It was a milestone for baseball, and hispanics in the US, says historian David Maraniss, in an interview with AARP:

I thought that moment was the essence of Roberto Clemente and symbolizes why he is so revered in all of Latin America. He strived throughout his career to get the recognition he thought he wasn’t getting. Then he has this one great moment on the world television stage and he chooses to speak in Spanish—to thank his parents and sons, to honor all those that came before him in baseball. It was such an expression of pride in who he was and where he was from that everyone I talked to—especially the Latin ballplayers—both young and old, remembers that moment with great clarity.

Clemente was also a pioneer among athletes in using his fame for the benefit of society. It was in the service of helping others that he died on New Year’s Eve, 1972, when the plane he chartered to fly supples to survivors of an earthquake in Nicaragua disappeared into the sea.
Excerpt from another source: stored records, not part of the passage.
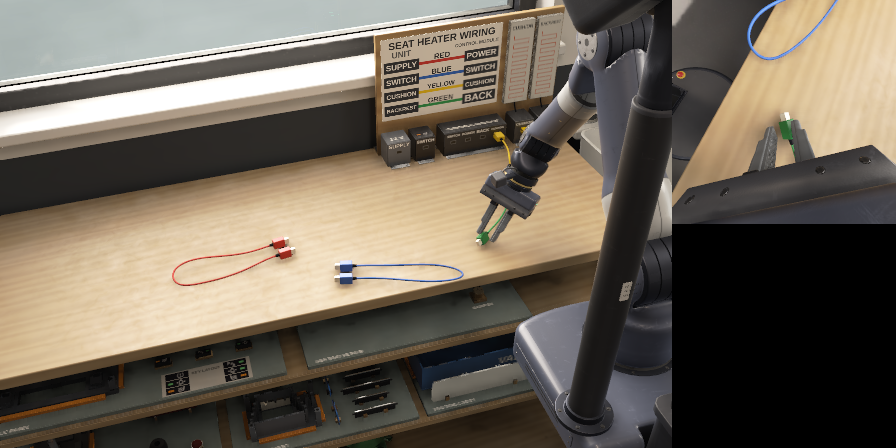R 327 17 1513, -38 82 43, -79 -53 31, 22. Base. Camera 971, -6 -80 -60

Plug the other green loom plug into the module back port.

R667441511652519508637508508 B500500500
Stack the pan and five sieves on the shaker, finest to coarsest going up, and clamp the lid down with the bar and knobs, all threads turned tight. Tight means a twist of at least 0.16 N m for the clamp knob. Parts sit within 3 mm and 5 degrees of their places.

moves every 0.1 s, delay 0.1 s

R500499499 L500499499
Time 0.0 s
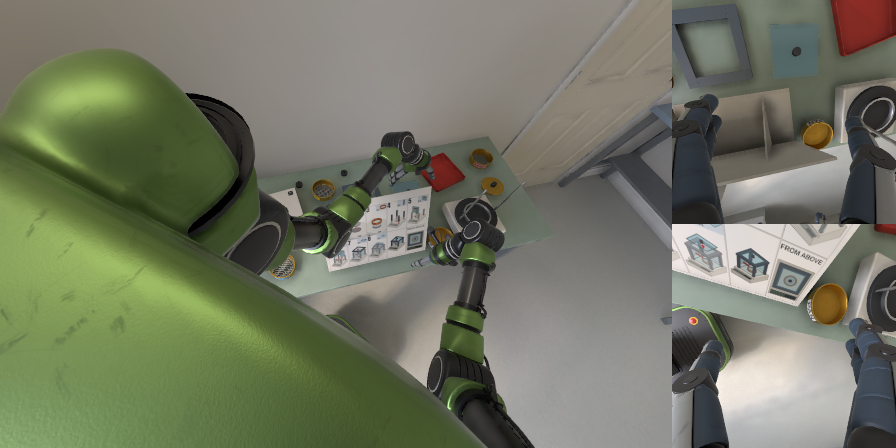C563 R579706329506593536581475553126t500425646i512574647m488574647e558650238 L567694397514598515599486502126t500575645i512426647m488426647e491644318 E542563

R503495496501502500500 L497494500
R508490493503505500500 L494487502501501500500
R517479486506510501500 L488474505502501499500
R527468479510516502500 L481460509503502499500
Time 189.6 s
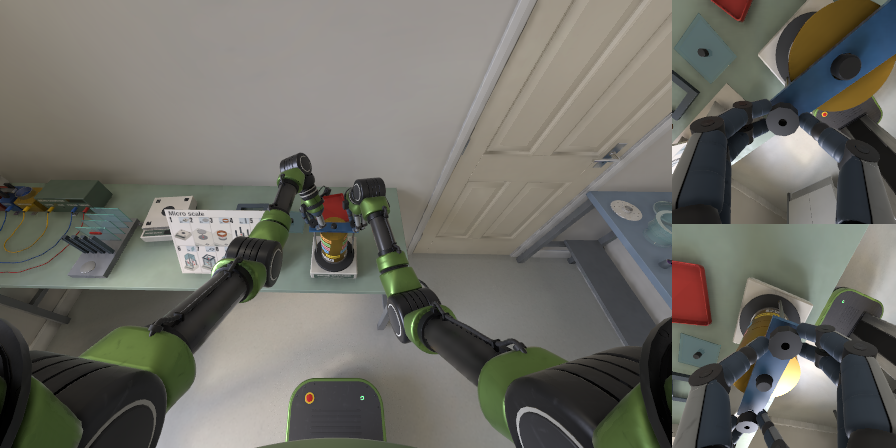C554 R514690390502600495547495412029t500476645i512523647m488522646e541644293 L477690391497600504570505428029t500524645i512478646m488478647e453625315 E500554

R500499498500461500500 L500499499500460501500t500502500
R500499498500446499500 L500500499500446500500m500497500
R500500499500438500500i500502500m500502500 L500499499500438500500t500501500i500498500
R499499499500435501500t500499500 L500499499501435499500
Baseball honors Clemente’s sacrifice by naming its annual award for sportsmanship and community work after him.

His noble life and death can obscure his reputation on the field, where he was a fearsome hitter and graceful outfielder. He hit .317 over his 18 year career—winning the National League batting title four times—and finished with 240 home runs and exactly 3,000 hits. His career WAR (a measure of his total contributions to his team) of 94.5 ranks him 40th all time, ahead of Joe DiMaggio and Pete Rose. The great baseball writer Roger Angell described him as playing “a kind of baseball none of us had ever seen before… As if it where a form of punishment for everyone else on the field.”

Months after his death, Clemente became the first Latino player elected to the Hall of Fame, with the normal five-year waiting period waived. His body was never recovered from the sea.